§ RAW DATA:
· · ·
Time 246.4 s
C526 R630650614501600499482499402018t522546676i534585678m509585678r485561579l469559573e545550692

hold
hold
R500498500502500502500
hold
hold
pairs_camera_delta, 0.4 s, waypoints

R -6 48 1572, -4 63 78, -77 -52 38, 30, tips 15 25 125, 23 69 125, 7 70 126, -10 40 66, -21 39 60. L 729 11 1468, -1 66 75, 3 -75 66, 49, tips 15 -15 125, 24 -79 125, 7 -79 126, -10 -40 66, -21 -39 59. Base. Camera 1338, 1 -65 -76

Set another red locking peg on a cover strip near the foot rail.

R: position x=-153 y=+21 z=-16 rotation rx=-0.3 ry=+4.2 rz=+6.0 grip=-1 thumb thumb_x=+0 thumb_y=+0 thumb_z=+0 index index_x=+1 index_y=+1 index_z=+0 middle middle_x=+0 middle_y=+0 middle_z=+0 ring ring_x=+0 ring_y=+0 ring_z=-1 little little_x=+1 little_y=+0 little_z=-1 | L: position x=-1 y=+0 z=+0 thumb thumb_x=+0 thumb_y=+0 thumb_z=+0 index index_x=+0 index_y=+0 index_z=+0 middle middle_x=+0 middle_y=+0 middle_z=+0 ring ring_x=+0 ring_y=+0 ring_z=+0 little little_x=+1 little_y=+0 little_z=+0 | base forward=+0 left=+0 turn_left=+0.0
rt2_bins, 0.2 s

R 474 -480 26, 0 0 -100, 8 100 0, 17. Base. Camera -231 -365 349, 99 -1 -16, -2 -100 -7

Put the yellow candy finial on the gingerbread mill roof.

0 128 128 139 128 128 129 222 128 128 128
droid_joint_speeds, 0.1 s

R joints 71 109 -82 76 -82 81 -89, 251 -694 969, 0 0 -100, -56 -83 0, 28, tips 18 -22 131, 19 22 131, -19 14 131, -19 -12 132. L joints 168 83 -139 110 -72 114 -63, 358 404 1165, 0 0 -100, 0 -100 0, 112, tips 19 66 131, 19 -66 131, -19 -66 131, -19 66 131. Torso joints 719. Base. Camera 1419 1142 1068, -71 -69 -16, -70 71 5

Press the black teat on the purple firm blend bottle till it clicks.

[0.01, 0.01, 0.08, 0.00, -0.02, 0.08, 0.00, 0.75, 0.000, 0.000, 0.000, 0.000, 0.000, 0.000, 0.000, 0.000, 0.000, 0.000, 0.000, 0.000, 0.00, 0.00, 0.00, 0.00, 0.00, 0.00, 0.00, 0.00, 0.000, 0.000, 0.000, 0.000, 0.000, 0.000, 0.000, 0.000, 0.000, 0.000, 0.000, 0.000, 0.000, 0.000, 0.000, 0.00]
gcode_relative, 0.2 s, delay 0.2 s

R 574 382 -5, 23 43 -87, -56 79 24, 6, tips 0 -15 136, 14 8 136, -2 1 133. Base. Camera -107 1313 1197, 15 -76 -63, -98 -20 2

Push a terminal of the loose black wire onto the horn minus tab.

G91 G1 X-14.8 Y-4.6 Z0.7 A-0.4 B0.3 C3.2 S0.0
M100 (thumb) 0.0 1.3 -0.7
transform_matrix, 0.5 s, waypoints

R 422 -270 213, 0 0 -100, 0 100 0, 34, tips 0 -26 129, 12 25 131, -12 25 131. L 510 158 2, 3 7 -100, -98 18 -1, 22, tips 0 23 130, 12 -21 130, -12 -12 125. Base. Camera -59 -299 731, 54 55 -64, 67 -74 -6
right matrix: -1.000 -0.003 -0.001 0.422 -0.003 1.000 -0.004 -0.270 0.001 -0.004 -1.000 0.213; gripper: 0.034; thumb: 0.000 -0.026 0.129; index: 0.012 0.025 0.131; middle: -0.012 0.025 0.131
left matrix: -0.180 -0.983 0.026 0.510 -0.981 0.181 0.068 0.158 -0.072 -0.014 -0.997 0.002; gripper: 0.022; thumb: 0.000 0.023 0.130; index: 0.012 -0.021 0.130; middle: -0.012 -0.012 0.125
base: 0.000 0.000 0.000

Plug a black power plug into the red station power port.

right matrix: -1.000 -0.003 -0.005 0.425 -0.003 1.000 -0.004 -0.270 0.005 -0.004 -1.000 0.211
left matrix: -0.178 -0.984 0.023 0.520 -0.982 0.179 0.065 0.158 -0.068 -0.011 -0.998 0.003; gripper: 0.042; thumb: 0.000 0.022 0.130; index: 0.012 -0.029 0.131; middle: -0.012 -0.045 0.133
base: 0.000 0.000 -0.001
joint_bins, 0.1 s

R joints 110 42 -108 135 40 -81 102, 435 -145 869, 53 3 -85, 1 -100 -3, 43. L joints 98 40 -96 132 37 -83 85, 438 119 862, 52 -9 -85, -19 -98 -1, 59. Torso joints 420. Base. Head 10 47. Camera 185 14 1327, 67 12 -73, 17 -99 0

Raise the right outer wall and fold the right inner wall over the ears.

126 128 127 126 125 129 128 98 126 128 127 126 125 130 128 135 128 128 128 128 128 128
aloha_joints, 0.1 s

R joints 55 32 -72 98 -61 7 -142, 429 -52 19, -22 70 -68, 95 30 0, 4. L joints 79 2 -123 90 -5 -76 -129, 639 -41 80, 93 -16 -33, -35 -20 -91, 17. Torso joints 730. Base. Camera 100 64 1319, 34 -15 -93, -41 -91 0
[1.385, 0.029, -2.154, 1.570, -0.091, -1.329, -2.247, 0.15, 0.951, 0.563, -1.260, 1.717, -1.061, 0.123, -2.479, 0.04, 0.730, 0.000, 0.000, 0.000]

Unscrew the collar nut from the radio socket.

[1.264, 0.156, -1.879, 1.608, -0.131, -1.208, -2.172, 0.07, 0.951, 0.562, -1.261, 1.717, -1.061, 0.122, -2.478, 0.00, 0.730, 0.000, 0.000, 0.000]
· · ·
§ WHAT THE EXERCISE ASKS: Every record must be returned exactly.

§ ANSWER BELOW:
Time 246.4 s
C526 R630650614501600499482499402018t522546676i534585678m509585678r485561579l469559573e545550692

hold
hold
R500498500502500502500
hold
hold
pairs_camera_delta, 0.4 s, waypoints

R -6 48 1572, -4 63 78, -77 -52 38, 30, tips 15 25 125, 23 69 125, 7 70 126, -10 40 66, -21 39 60. L 729 11 1468, -1 66 75, 3 -75 66, 49, tips 15 -15 125, 24 -79 125, 7 -79 126, -10 -40 66, -21 -39 59. Base. Camera 1338, 1 -65 -76

Set another red locking peg on a cover strip near the foot rail.

R: position x=-153 y=+21 z=-16 rotation rx=-0.3 ry=+4.2 rz=+6.0 grip=-1 thumb thumb_x=+0 thumb_y=+0 thumb_z=+0 index index_x=+1 index_y=+1 index_z=+0 middle middle_x=+0 middle_y=+0 middle_z=+0 ring ring_x=+0 ring_y=+0 ring_z=-1 little little_x=+1 little_y=+0 little_z=-1 | L: position x=-1 y=+0 z=+0 thumb thumb_x=+0 thumb_y=+0 thumb_z=+0 index index_x=+0 index_y=+0 index_z=+0 middle middle_x=+0 middle_y=+0 middle_z=+0 ring ring_x=+0 ring_y=+0 ring_z=+0 little little_x=+1 little_y=+0 little_z=+0 | base forward=+0 left=+0 turn_left=+0.0
rt2_bins, 0.2 s

R 474 -480 26, 0 0 -100, 8 100 0, 17. Base. Camera -231 -365 349, 99 -1 -16, -2 -100 -7

Put the yellow candy finial on the gingerbread mill roof.

0 128 128 139 128 128 129 222 128 128 128
droid_joint_speeds, 0.1 s

R joints 71 109 -82 76 -82 81 -89, 251 -694 969, 0 0 -100, -56 -83 0, 28, tips 18 -22 131, 19 22 131, -19 14 131, -19 -12 132. L joints 168 83 -139 110 -72 114 -63, 358 404 1165, 0 0 -100, 0 -100 0, 112, tips 19 66 131, 19 -66 131, -19 -66 131, -19 66 131. Torso joints 719. Base. Camera 1419 1142 1068, -71 -69 -16, -70 71 5

Press the black teat on the purple firm blend bottle till it clicks.

[0.01, 0.01, 0.08, 0.00, -0.02, 0.08, 0.00, 0.75, 0.000, 0.000, 0.000, 0.000, 0.000, 0.000, 0.000, 0.000, 0.000, 0.000, 0.000, 0.000, 0.00, 0.00, 0.00, 0.00, 0.00, 0.00, 0.00, 0.00, 0.000, 0.000, 0.000, 0.000, 0.000, 0.000, 0.000, 0.000, 0.000, 0.000, 0.000, 0.000, 0.000, 0.000, 0.000, 0.00]
gcode_relative, 0.2 s, delay 0.2 s

R 574 382 -5, 23 43 -87, -56 79 24, 6, tips 0 -15 136, 14 8 136, -2 1 133. Base. Camera -107 1313 1197, 15 -76 -63, -98 -20 2

Push a terminal of the loose black wire onto the horn minus tab.

G91 G1 X-14.8 Y-4.6 Z0.7 A-0.4 B0.3 C3.2 S0.0
M100 (thumb) 0.0 1.3 -0.7
transform_matrix, 0.5 s, waypoints

R 422 -270 213, 0 0 -100, 0 100 0, 34, tips 0 -26 129, 12 25 131, -12 25 131. L 510 158 2, 3 7 -100, -98 18 -1, 22, tips 0 23 130, 12 -21 130, -12 -12 125. Base. Camera -59 -299 731, 54 55 -64, 67 -74 -6
right matrix: -1.000 -0.003 -0.001 0.422 -0.003 1.000 -0.004 -0.270 0.001 -0.004 -1.000 0.213; gripper: 0.034; thumb: 0.000 -0.026 0.129; index: 0.012 0.025 0.131; middle: -0.012 0.025 0.131
left matrix: -0.180 -0.983 0.026 0.510 -0.981 0.181 0.068 0.158 -0.072 -0.014 -0.997 0.002; gripper: 0.022; thumb: 0.000 0.023 0.130; index: 0.012 -0.021 0.130; middle: -0.012 -0.012 0.125
base: 0.000 0.000 0.000

Plug a black power plug into the red station power port.

right matrix: -1.000 -0.003 -0.005 0.425 -0.003 1.000 -0.004 -0.270 0.005 -0.004 -1.000 0.211
left matrix: -0.178 -0.984 0.023 0.520 -0.982 0.179 0.065 0.158 -0.068 -0.011 -0.998 0.003; gripper: 0.042; thumb: 0.000 0.022 0.130; index: 0.012 -0.029 0.131; middle: -0.012 -0.045 0.133
base: 0.000 0.000 -0.001
joint_bins, 0.1 s

R joints 110 42 -108 135 40 -81 102, 435 -145 869, 53 3 -85, 1 -100 -3, 43. L joints 98 40 -96 132 37 -83 85, 438 119 862, 52 -9 -85, -19 -98 -1, 59. Torso joints 420. Base. Head 10 47. Camera 185 14 1327, 67 12 -73, 17 -99 0

Raise the right outer wall and fold the right inner wall over the ears.

126 128 127 126 125 129 128 98 126 128 127 126 125 130 128 135 128 128 128 128 128 128
aloha_joints, 0.1 s

R joints 55 32 -72 98 -61 7 -142, 429 -52 19, -22 70 -68, 95 30 0, 4. L joints 79 2 -123 90 -5 -76 -129, 639 -41 80, 93 -16 -33, -35 -20 -91, 17. Torso joints 730. Base. Camera 100 64 1319, 34 -15 -93, -41 -91 0
[1.385, 0.029, -2.154, 1.570, -0.091, -1.329, -2.247, 0.15, 0.951, 0.563, -1.260, 1.717, -1.061, 0.123, -2.479, 0.04, 0.730, 0.000, 0.000, 0.000]

Unscrew the collar nut from the radio socket.

[1.264, 0.156, -1.879, 1.608, -0.131, -1.208, -2.172, 0.07, 0.951, 0.562, -1.261, 1.717, -1.061, 0.122, -2.478, 0.00, 0.730, 0.000, 0.000, 0.000]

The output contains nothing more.